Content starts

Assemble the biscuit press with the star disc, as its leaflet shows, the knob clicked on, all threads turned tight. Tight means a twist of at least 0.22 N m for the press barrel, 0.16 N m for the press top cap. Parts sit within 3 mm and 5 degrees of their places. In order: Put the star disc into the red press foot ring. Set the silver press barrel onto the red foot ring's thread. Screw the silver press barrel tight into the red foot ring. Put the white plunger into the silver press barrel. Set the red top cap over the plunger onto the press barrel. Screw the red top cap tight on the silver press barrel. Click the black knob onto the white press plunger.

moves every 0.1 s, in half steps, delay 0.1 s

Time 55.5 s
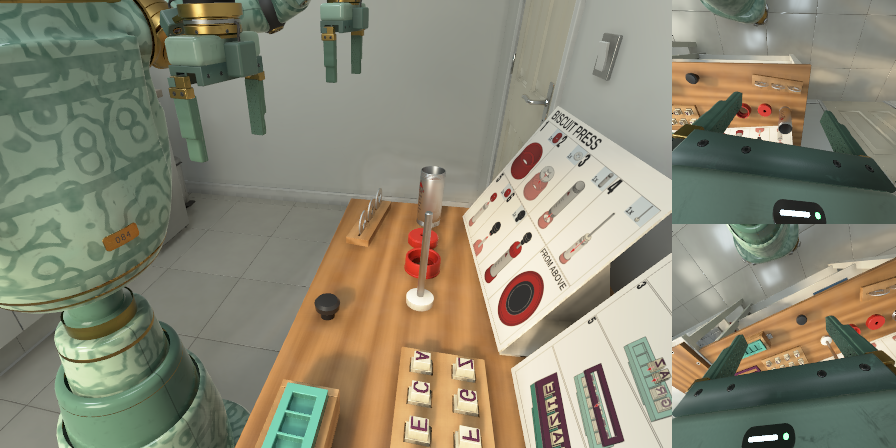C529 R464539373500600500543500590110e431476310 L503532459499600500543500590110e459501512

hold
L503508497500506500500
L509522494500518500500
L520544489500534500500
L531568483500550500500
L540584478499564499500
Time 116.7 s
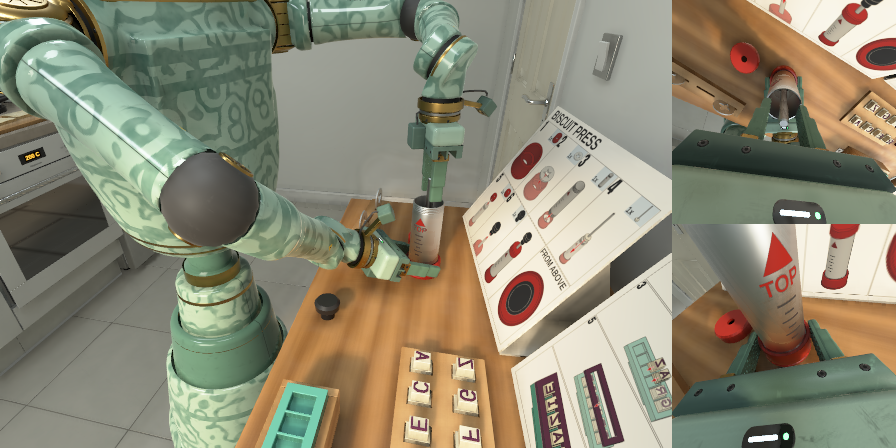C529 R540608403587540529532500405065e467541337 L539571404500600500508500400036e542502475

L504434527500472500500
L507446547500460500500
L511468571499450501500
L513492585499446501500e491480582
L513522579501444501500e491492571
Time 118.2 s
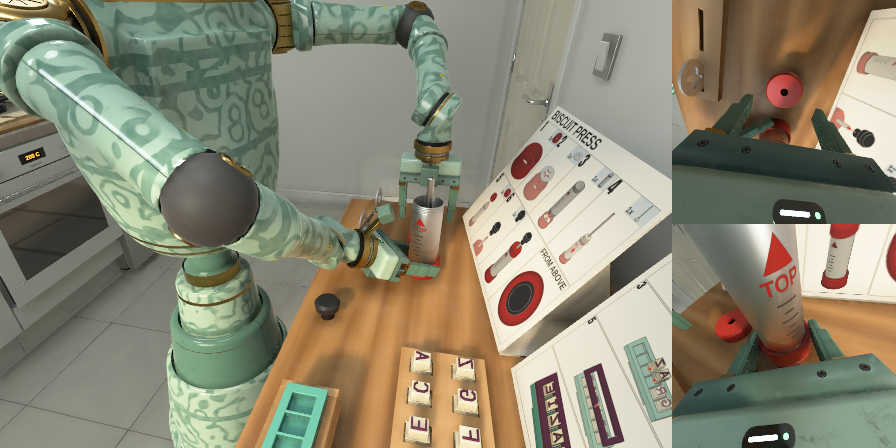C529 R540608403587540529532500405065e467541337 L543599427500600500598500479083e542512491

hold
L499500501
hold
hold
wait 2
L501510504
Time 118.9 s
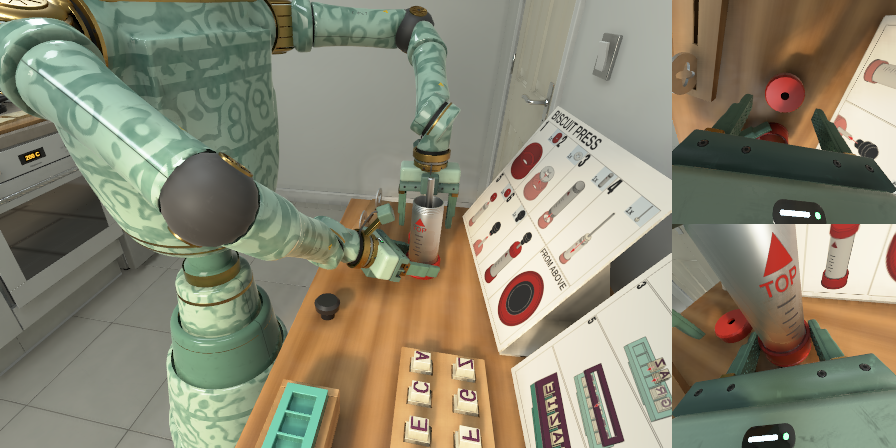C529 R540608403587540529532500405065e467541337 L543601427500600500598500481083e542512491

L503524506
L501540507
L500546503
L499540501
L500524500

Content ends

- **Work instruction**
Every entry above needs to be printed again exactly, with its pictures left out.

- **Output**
Assemble the biscuit press with the star disc, as its leaflet shows, the knob clicked on, all threads turned tight. Tight means a twist of at least 0.22 N m for the press barrel, 0.16 N m for the press top cap. Parts sit within 3 mm and 5 degrees of their places. In order: Put the star disc into the red press foot ring. Set the silver press barrel onto the red foot ring's thread. Screw the silver press barrel tight into the red foot ring. Put the white plunger into the silver press barrel. Set the red top cap over the plunger onto the press barrel. Screw the red top cap tight on the silver press barrel. Click the black knob onto the white press plunger.

moves every 0.1 s, in half steps, delay 0.1 s

Time 55.5 s
C529 R464539373500600500543500590110e431476310 L503532459499600500543500590110e459501512

hold
L503508497500506500500
L509522494500518500500
L520544489500534500500
L531568483500550500500
L540584478499564499500
Time 116.7 s
C529 R540608403587540529532500405065e467541337 L539571404500600500508500400036e542502475

L504434527500472500500
L507446547500460500500
L511468571499450501500
L513492585499446501500e491480582
L513522579501444501500e491492571
Time 118.2 s
C529 R540608403587540529532500405065e467541337 L543599427500600500598500479083e542512491

hold
L499500501
hold
hold
wait 2
L501510504
Time 118.9 s
C529 R540608403587540529532500405065e467541337 L543601427500600500598500481083e542512491

L503524506
L501540507
L500546503
L499540501
L500524500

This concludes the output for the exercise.